Our Dumb World: The Onion's Atlas of the Planet Earth
- First edition cover
- Author: The Onion
- Language: English
- Genre: Satire
- Published: 30 October 2007 (Little, Brown and Company)
- Publication place: United States
- Media type: Print (Hardcover)
- Pages: 245
- ISBN: 978-0316018425
- OCLC: 474118895

= Our Dumb World =

2007 satirical work by The Onion

Our Dumb World is a parody of the standard desk atlas created by the staff of The Onion and published by Little, Brown and Company on 30 October 2007. It is The Onion's first book of entirely original content since 1999's Our Dumb Century.

The book, written in the satirical paper's editorial voice, contains entries for nearly every country on Earth, including detailed maps, feature articles, and humorous stereotyped descriptions of regional history and customs. For example, Romania's entry is subtitled, "Bram Stoker's Romania."

There are eight distinct sections of the atlas. In order, North America, South America, Africa, Middle East, Europe, Asia, Oceania, and Extra. Included in the Extra section are the Northern and Southern Poles and Greenland, which is "larger than Africa and South America combined."
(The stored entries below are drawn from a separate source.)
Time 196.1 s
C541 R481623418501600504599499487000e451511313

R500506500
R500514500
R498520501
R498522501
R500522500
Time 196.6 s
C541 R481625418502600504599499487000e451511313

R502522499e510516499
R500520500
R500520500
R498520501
The visual style of the book has been compared to Dorling Kindersley's Eyewitness series. The book uses faux xenophobia to illustrate the cultural differences of various nations, often mocking racial stereotypes with satirical comments. Each section contains "facts" about the nation, a brief history, and other information.

Elements of the book have been transferred to an electronic format available on the paper's website and as a layer on Google Earth. Our Dumb World is also available as an audio book.

== Development ==
Editor-in-chief Scott Dikkers struggled to organize writing for the atlas, ultimately settling on theming each entry on an American state or country around a central joke. The troubled writing process led to the resignation of longtime Onion graphics editor Mike Loew.
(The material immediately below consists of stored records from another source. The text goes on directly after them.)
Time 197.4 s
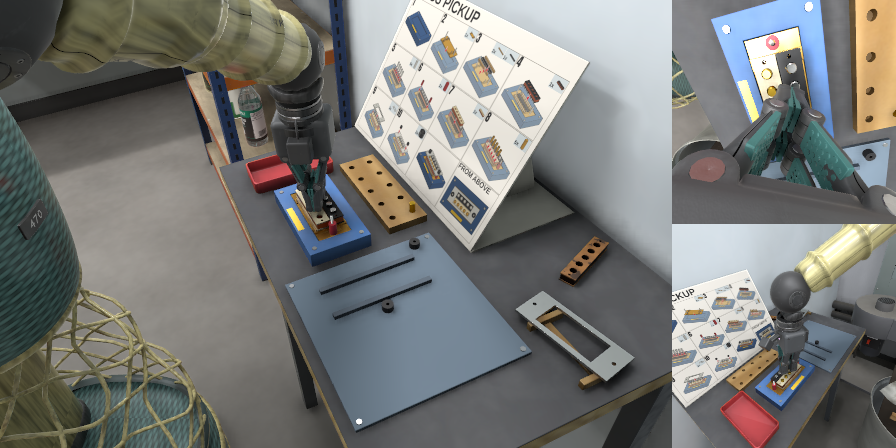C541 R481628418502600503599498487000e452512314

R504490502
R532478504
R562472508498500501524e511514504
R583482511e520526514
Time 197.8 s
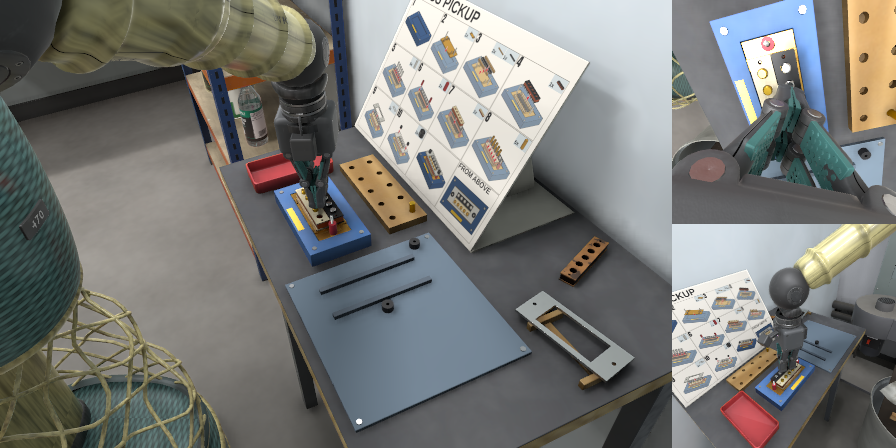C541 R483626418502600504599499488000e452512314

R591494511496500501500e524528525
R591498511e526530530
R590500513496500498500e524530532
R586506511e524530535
==Contents of Our Dumb World==
The book starts off with an introduction written by fictional Onion publisher T. Herman Zweibel. Next is a history of cartography, continental drift, following a typical structure for real atlases. Geographical sections follow, again modelled after actual atlases, but all content being a deliberate mixing of some factual information with humorous falsehoods, often outlandish stereotypes of various regions, cultures, etc. Examples of entirely false statements based loosely on actual geographical realities are given for context and style.

===United States===
An example of the typical humorous style of the book: Maine is described as an L. L. Bean catalogue. L. L. Bean operates out of Maine, and is one of the state's more notable businesses, but this is not political commentary on the state, so much as an absurdist image of a state being literally a mail order catalog.
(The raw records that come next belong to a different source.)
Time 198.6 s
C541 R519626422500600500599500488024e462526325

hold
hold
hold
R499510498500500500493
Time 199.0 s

===Rest of North America===
Chapter title presumes an American bias to the entire book as a central premise of its humor.

===South America===
French Guiana was forgotten by France, and its rediscovery sparked France to see what other things it possesses (French overseas departments). This never happened, but is poking fun at the general idea of colonial powers neglecting their colonies.

===Africa===
Madagascar is ruled by lemurs, where in reality the island is known for being the exclusive home for this group of animals.

=== Middle East===
Kuwait is presented as a person thinking about their relationship with the US, unaware they are being used by them, reducing any real geopolitical concerns to a personal drama.

===Europe===
The phrase "France lays claim to being the entire world" pokes fun at Francophone pride and presumed centrality.

===Asia===
China's most produced product is listed as Chinese people, poking fun at stereotypes about the large population of China.

===Australia===
The entry for Tonga (part of Oceania, often included with Australia) claims that the writers made the country up, and includes clearly fabricated facts about it.

===The Polar regions===
The article on the North Pole denies the existence of Father Christmas before asking "Where do all the presents come from?".
The article on Greenland claims that the island is the largest landmass in the world (referencing the Mercator projection distortion of land masses at the top and bottom of the projection).

==Critical reaction==
Critical reaction to Our Dumb World has been generally positive with reviewers praising the humor and use of satire. In the New York Times, William Grimes called it "an astoundingly offensive guide to the states of the union and the countries of the world, compiled on the premise that all countries are ridiculous and contemptible" and found it "sophomoric, transgressive and intermittently brilliant."